Russell Galley, Managing Director, Halifax, explains: “The average UK house price slipped by -0.3% in January, the biggest monthly fall since April last year. Whilst this pushed the typical property value down to its lowest level since October, at just under £252,000, prices are around £13,000 higher than a year ago.

“There are some early signs that the upturn in the housing market could be running out of steam, with the annual rate of house price inflation cooling to its lowest level since August. Industry figures for agreed sales remain well above pre-pandemic levels but new instructions to sell have decreased noticeably, and total stock held by estate agents has risen to its highest level since before the EU referendum in 2016.

“The stamp duty holiday has undoubtedly helped to fuel growing demand amongst households for larger properties. However, given the current time to completion across the market, transactions in the early part of 2021 probably don’t include many borrowers who expect to benefit from the stamp duty reprieve.
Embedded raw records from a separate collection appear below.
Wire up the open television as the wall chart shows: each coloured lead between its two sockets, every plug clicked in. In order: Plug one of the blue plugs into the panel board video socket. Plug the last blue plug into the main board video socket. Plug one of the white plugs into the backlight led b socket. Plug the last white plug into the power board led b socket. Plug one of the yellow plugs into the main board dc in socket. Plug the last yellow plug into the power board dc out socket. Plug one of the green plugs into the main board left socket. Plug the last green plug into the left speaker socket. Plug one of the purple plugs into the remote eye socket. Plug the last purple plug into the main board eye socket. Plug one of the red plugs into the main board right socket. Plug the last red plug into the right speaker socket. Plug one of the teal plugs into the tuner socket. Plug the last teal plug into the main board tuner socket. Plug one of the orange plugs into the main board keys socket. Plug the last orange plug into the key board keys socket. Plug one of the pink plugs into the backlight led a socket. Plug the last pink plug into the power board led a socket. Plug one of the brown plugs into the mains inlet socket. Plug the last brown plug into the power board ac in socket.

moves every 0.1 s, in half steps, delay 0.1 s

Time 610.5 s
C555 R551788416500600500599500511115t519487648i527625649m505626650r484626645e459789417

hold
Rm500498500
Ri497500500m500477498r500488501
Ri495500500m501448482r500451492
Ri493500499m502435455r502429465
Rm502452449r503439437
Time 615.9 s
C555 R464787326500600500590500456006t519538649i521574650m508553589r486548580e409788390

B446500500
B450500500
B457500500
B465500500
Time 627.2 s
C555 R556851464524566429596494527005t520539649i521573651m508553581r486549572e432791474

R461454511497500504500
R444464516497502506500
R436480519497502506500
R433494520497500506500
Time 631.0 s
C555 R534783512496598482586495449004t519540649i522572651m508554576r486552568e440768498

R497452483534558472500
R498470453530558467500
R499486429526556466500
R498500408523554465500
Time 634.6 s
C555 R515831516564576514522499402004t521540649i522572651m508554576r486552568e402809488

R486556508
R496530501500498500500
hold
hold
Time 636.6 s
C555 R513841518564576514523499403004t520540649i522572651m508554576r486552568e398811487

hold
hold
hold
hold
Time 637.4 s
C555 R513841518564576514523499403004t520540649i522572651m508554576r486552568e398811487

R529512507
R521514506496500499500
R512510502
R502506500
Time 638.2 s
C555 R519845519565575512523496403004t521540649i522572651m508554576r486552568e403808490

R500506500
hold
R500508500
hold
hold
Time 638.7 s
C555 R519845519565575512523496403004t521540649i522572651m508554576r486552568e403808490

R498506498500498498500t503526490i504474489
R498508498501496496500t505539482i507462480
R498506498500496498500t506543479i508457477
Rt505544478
“How far and how deep any slowdown proves to be is a challenge to predict given the prevailing uncertainty created by the pandemic. With swathes of the economy still shuttered, and joblessness continuing to edge higher, on the surface this points to slower market activity and downward price pressures in the near-term.

“That said, we saw the power of homeowners to drive the market in the second half of last year as many people looked to find new properties with greater space, spurred on by increased time spent at home. Such structural demand changes, coupled with any further policy interventions by government, could yet sustain underlying market activity for some time to come.”

Anna Clare Harper, chief executive of asset manager SPI Capital, says: "House price growth may have slowed to 5.4% in the year to January 2021 but it is still a significant rate of growth, in particular, compared to many other more volatile or low return assets.

"There’s been three major drivers of house price rises in 2020: the temporary stamp duty reduction, cheap debt as a result of very low-interest rates, and the release of pent-up supply and demand and desire to improve surroundings.
'The temporary stamp duty reduction has had a more than proportionate impact on prices, since buyers using mortgages can take debt out on the property price, but cannot include transaction costs. The slowdown we are now seeing in house price growth reflects the looming end to this incentive.

"Looking to the future, when (assuming) the temporary stamp duty reduction ends, we’re likely to see a slowdown in house price rises. Challenging economic conditions make potential home buyers less willing and able to buy.

"The good news for the property market is that throughout market cycles and changes, house prices in the UK have historically remained stable. Typically, house prices will rise more slowly rather than falling, in the majority of locations, since we all need a roof over our heads and supply of new homes is limited."